Conversely, valuation analysts sometimes ignore the DLOM altogether when valuing a controlling ownership interest in a closely held company. This may lead to a selected DLOM that is too small.
This article will address the two common errors valuation analysts make when valuing a controlling ownership interest in a closely held company. Specifically, this article will explain why it is typically (1) appropriate to apply a DLOM to a controlling ownership interest and (2) inappropriate to rely on restricted stock studies and pre-IPO studies to estimate the DLOM for a controlling ownership interest. The last section of this article will present one methodology valuation analysts can follow to estimate the DLOM for a controlling ownership interest in a company.
Controlling Ownership Interests v. Non-controlling Ownership Interests
Owners of controlling interests are free to sell their shares to a willing buyer. The owner simply needs to find a buyer and negotiate the transaction terms. A non-controlling owner, on the other hand, typically faces severe and oppressive restrictions that affect his ability to transfer the subject non-controlling ownership interest.
The issue facing the controlling owner is therefore a matter of liquidity. That is, the owner is free to sell his shares, but there is no readily available market into which to sell his shares. This is an advantage over the non-controlling owner, who is faced with problems of liquidity and marketability. Not only does a non-controlling owner lack a market or organized exchange to sell his shares, he is typically restricted from selling his shares by agreement or otherwise. Many valuation analysts will therefore refer to the DLOM for a controlling ownership interest as a discount for lack of liquidity.
Using correct nomenclature is important. However, for ease of understanding, this article will not distinguish between “DLOM” and “discount for lack of liquidity” as they apply to controlling ownership interests.
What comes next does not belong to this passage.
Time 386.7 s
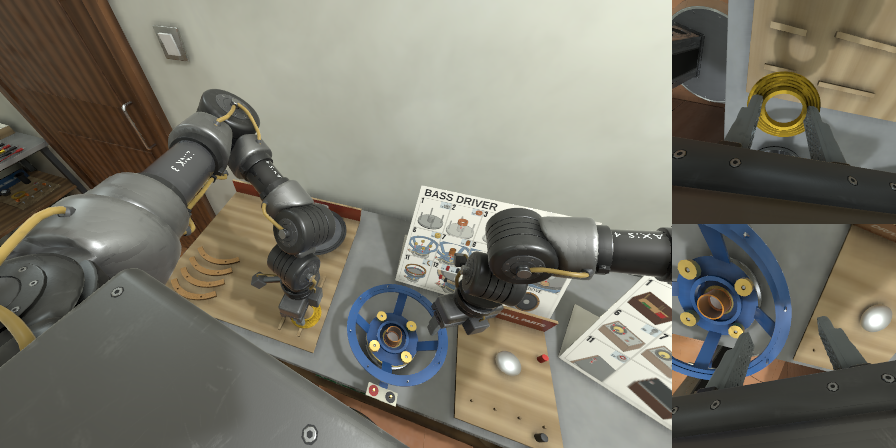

This article will refer to the discount as a DLOM.
Error #1: Ignoring the DLOM When Valuing a Controlling Ownership Interest
 In a valuation context, the DLOM, “measures the difference in the expected price between (1) a liquid asset (that is, the benchmark price measure) and (2) an otherwise comparable illiquid asset (that is, the valuation subject).”
Actively traded public company stock is an example of a liquid asset. It takes approximately three days to receive cash from the sale of an actively traded public company stock. This three-day marketing period (or holding period) is often cited as the benchmark for marketability.
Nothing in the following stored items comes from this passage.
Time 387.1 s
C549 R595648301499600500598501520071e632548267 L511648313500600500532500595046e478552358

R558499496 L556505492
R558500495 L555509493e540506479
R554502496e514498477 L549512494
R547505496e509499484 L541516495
The owner of a controlling ownership interest in a private company has the ability to sell his ownership interest, but he does not enjoy the same market that the owner of public company stock enjoys. The most significant difference between the marketability of actively traded public company stock and a controlling interest in a closely held company is the time it takes to convert the asset to cash.
Many textbooks, articles, and courts have argued/accepted that holding period and value are inversely related. That is, as the investor’s expected holding period increases, the value of the underlying asset decreases.
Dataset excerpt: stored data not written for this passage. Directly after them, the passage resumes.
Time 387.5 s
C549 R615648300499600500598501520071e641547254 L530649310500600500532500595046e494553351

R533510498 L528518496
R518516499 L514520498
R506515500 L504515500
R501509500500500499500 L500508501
Based on the fact that (1) investors value marketability and (2) studies show that closely held companies take around six months to eighteen months to sell (compared to three days for actively traded public company stock), the application of a DLOM to a controlling interest in a closely held company is often appropriate.
Although it is widely accepted that it is appropriate to apply a DLOM in the valuation of a controlling ownership interest, there is not a consensus amongst practitioners.Â
According to Financial Valuation—Applications and Models:Â
There has been an ongoing debate as to whether a discount for lack of marketability should be applied or even considered when valuing a controlling interest. The opponents of marketability discounts are fairly consistent in their arguments that the lack of marketability is included in the pricing of the controlling interest.
Proponents of discounts believe some discount should be made over and above the discount rate or price multiple based upon the valuation method employed.
And, according to Z. Christopher Mercer, “My basic question remains: How can an appraiser discount a controlling interest in a business for lack of marketability when the owner(s) maintain control of the cash flows (which determine the value to begin with) while s/he or they wait?” To paraphrase Mercer, the cash flow that accrues to the 100% owner of a closely held company during the company’s marketing period will mitigate any DLOM that would be appropriate. The point Mercer makes is theoretically valid, but does not apply equally to all companies.
It seems intuitive that two assets—one that can be sold in a day and one that takes six months to sell—would have different values. However, to Mercer’s point, the difference in value between the two assets may be small if the owner enjoys (1) benefits (monetary or otherwise) during the holding/marketing period, and/or (2) no increase in sale price risk related to the holding/marketing period. These two characteristics do not affect all closely held companies the same way.
To address Mercer’s point, let’s consider a seller that owns his or her home. If (1) the seller lives in the home, (2) there is no opportunity cost to receiving the sale proceeds in months rather than days and (3) the expected sale price is approximately the same today as it would be in several months, then the lack of marketability could be very small.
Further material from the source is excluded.